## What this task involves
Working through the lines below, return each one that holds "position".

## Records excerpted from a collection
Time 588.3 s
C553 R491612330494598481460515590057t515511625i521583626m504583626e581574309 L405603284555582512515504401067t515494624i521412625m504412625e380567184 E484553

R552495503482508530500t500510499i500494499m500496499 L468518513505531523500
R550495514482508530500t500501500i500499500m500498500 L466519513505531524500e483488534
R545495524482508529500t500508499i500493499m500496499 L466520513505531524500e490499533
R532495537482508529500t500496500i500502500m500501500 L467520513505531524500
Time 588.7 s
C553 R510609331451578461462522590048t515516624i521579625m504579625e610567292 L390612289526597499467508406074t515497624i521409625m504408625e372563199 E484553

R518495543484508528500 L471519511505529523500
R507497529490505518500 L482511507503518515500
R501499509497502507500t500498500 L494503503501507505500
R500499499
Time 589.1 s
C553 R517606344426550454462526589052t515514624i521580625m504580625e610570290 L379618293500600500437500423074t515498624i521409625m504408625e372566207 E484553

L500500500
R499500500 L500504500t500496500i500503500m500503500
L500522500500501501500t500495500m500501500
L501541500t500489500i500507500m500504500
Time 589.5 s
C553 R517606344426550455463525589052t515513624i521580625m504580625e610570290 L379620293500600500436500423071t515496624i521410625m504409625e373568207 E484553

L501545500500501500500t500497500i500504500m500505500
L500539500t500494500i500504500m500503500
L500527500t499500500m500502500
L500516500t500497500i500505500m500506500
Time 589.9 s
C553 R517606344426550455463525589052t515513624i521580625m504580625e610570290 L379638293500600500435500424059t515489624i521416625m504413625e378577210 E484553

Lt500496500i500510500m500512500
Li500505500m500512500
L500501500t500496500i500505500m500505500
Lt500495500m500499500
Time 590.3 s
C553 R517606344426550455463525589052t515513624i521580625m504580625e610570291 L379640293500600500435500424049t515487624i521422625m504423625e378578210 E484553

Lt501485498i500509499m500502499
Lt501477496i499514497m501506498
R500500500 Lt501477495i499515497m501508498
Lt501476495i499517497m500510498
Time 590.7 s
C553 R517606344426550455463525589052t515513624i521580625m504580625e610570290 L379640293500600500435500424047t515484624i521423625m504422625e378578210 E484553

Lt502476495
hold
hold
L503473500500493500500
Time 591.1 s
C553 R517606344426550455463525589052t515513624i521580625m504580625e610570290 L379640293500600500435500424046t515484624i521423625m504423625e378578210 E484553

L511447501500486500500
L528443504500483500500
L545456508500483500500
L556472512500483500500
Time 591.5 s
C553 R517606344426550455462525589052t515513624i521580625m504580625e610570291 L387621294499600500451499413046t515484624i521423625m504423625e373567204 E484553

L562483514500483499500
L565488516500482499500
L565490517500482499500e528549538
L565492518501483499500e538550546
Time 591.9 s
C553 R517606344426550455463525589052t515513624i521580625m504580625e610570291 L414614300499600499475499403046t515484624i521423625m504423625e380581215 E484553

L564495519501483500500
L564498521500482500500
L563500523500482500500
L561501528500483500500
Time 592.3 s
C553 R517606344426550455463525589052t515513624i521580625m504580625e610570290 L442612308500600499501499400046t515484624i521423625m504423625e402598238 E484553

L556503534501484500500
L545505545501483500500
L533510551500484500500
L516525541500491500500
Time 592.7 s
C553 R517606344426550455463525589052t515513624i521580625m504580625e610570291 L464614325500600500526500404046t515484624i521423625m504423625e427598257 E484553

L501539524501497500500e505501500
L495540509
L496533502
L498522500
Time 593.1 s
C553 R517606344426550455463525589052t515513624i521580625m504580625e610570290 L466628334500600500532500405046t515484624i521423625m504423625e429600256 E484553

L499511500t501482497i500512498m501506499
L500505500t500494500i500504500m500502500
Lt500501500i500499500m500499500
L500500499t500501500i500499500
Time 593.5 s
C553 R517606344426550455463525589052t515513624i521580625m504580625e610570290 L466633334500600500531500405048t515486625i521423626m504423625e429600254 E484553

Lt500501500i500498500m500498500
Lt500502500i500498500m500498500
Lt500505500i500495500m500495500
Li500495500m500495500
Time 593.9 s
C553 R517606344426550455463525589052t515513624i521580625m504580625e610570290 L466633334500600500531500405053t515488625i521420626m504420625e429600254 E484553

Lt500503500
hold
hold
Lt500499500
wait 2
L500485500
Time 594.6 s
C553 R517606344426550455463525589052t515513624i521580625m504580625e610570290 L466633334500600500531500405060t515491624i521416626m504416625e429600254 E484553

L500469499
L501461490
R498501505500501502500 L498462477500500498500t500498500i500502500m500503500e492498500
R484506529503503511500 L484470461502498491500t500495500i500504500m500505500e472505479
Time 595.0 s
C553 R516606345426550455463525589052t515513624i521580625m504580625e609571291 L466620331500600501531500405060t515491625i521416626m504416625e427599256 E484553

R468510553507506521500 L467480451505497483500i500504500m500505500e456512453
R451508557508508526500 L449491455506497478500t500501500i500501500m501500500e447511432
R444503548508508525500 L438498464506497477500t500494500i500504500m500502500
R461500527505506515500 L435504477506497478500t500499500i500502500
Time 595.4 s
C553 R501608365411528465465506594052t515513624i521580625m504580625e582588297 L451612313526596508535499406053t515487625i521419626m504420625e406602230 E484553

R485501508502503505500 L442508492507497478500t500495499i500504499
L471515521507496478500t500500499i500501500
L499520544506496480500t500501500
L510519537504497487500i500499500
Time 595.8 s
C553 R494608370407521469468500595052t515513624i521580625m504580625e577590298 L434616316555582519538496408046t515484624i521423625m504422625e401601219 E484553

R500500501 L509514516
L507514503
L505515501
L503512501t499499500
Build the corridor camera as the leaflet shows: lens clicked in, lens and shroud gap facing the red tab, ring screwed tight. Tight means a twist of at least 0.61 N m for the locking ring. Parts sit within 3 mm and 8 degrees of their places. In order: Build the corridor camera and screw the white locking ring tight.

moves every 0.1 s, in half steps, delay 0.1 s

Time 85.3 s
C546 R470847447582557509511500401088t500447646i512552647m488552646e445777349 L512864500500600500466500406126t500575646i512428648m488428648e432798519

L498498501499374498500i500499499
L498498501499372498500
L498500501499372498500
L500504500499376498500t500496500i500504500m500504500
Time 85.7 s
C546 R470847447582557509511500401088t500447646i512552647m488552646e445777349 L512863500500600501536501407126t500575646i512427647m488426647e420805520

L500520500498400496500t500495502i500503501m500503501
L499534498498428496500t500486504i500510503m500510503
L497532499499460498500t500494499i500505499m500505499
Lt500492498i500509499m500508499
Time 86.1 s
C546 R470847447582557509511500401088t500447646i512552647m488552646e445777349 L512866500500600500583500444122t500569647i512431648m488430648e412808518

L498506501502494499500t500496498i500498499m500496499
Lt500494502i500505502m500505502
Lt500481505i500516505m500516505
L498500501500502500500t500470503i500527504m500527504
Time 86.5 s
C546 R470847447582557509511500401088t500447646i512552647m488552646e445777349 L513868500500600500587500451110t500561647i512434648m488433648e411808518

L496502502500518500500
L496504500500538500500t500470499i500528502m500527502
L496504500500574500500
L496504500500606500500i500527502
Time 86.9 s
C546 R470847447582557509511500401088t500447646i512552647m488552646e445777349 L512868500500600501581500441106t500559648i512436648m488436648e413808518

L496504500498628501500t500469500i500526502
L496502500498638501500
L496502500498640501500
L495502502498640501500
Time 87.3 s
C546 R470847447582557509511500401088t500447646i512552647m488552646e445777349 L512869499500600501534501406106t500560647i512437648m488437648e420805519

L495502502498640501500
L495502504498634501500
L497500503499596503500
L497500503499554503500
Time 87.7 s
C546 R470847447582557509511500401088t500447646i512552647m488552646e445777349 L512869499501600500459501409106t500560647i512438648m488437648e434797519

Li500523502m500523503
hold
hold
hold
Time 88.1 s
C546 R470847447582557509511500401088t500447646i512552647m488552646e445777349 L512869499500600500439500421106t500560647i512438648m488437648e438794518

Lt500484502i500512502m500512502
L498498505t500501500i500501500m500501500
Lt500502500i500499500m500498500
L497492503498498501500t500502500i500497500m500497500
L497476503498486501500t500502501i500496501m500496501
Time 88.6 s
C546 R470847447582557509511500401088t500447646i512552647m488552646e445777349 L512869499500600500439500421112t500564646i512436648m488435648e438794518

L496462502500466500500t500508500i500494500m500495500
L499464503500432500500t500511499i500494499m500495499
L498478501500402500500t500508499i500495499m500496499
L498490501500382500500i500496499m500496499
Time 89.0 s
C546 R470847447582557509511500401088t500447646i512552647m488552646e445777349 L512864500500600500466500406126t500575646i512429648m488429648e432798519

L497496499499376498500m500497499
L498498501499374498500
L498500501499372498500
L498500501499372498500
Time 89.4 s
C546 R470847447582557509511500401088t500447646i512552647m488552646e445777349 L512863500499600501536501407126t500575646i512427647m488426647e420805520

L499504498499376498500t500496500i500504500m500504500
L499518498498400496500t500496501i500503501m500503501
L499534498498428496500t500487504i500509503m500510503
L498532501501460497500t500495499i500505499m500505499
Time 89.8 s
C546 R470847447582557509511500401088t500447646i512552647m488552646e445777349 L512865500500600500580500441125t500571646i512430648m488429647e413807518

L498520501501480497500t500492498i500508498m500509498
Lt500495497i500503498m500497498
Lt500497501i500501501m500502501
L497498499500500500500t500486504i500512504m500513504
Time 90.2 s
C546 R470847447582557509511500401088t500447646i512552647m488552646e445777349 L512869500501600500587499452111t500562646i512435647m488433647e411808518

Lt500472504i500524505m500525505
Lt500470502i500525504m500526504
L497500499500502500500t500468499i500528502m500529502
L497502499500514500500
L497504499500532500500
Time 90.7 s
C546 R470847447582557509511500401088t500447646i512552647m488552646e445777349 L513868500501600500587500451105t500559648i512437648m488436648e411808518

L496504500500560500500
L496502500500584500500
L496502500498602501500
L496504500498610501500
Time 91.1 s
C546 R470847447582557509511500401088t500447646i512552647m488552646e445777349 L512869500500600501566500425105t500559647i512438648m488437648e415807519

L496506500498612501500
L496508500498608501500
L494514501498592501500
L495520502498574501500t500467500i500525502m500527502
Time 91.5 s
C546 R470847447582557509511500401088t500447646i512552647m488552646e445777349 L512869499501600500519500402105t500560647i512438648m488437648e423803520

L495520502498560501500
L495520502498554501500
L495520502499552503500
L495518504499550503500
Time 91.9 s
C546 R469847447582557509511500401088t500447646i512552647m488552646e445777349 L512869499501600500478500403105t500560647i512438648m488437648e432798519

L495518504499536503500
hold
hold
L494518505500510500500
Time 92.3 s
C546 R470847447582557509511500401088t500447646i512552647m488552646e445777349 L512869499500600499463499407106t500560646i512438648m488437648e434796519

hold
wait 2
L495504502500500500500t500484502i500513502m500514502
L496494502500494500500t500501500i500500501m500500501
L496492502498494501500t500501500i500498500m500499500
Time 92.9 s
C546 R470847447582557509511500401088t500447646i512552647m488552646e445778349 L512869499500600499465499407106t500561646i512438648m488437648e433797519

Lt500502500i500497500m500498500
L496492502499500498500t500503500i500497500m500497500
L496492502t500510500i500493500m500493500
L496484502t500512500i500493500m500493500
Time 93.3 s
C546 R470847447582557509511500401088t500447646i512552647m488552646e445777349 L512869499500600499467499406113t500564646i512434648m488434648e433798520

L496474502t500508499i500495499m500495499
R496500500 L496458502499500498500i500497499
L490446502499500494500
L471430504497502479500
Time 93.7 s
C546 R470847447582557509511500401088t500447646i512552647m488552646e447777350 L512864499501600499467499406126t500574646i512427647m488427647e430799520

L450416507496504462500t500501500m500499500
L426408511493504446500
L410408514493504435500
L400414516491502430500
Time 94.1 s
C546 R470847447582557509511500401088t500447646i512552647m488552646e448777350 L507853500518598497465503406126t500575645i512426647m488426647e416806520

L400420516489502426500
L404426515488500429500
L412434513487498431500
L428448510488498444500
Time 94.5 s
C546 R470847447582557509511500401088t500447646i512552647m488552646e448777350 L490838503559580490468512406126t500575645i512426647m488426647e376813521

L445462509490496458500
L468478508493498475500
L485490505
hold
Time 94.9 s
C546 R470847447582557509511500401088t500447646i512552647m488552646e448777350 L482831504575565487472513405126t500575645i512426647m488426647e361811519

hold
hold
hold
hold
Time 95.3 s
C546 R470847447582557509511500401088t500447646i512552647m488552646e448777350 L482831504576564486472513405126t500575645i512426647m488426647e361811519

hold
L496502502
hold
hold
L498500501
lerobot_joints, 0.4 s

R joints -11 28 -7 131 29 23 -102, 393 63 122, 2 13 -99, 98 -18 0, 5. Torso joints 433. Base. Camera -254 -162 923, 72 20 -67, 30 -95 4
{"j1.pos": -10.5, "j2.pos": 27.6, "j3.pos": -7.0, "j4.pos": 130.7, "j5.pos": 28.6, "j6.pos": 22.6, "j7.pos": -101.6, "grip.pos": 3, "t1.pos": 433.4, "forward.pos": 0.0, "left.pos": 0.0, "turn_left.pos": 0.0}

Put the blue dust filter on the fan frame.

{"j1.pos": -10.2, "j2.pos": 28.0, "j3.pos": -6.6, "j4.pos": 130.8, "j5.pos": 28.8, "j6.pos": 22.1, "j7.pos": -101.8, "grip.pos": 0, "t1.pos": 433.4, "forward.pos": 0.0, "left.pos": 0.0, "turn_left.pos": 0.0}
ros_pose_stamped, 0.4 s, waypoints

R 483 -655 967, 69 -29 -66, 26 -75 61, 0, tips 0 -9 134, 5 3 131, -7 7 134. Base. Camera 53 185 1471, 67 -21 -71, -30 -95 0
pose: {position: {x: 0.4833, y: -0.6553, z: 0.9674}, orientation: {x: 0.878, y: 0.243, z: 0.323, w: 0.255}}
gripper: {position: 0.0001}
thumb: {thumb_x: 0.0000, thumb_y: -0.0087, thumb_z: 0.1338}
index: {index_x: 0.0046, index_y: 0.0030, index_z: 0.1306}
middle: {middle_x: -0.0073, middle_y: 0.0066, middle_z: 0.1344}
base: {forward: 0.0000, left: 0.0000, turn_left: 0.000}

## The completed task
pose: {position: {x: 0.4833, y: -0.6553, z: 0.9674}, orientation: {x: 0.878, y: 0.243, z: 0.323, w: 0.255}}
gripper: {position: 0.0001}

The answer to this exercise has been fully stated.